Saussure gave a formal analysis of the dual nature of the sign. It remained for Werner and Kaplan and other writers to describe the dynamic process by which the signifier and signified are interpenetrated and the former transformed.
If you do not believe that the word apple has been transformed by the percept apple, do this experiment: repeat the word apple aloud fifty times. Somewhere along the way, it will suddenly lose its magic transformation into appleness and like Cinderella at midnight become the drab little vocable it really is.

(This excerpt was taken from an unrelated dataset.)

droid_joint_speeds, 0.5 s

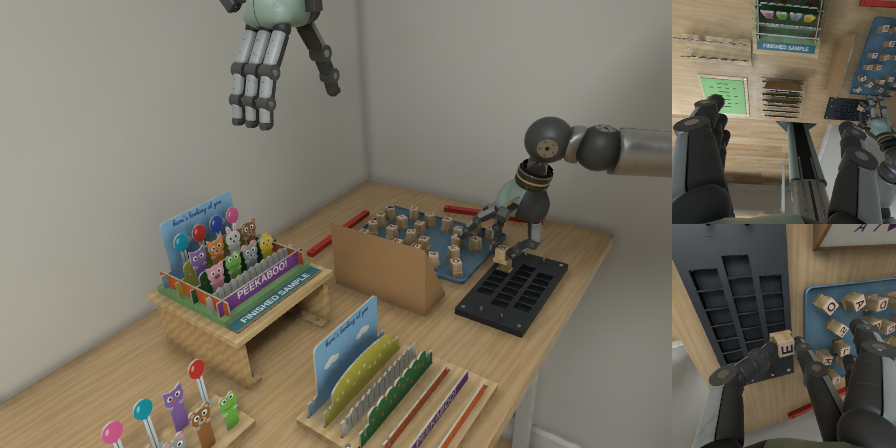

Further evidence of the interpenetration of signifier and signified is false onomatopoeia.
Words like boom, pow, tick-tock are said to be onomatopoetic. But what about these words: spatter, slice, brittle, limber, blue, yellow, high, low, rattle? Many people would say that there is some resemblance between these words and the things they signify. Blue sounds more like blue than yellow. Brittle sounds brittler than limber. But there is no such resemblance. Or rather, what resemblance there is, is far more remote and problematical than it appears. The resemblance occurs because the signifier and signified have been interpenetrated through use by the sign-user.
Slimy does not sound slimy to a German speaker.
IX
Signs undergo an evolution, or rather a devolution. *
At first, the signifier serves as the discovery vehicle through which the signified is known, e.g., Helen Keller discovering water through water —or any two-year-old learning the name of a new object — Peirce’s example:
BOY: What is that?
FATHER: That is a balloon.
Note that when a child hears a new name, he will repeat it; his lips will move silently while he frowns and muses as he considers how this round inflated object can be fitted into this peculiar utterance, balloon.
Next, the signifier becomes transformed by the signified: the signifier balloon becomes informed by the distention, the stretched-rubber, light, uptending, squinch-sound-against-fingers signified.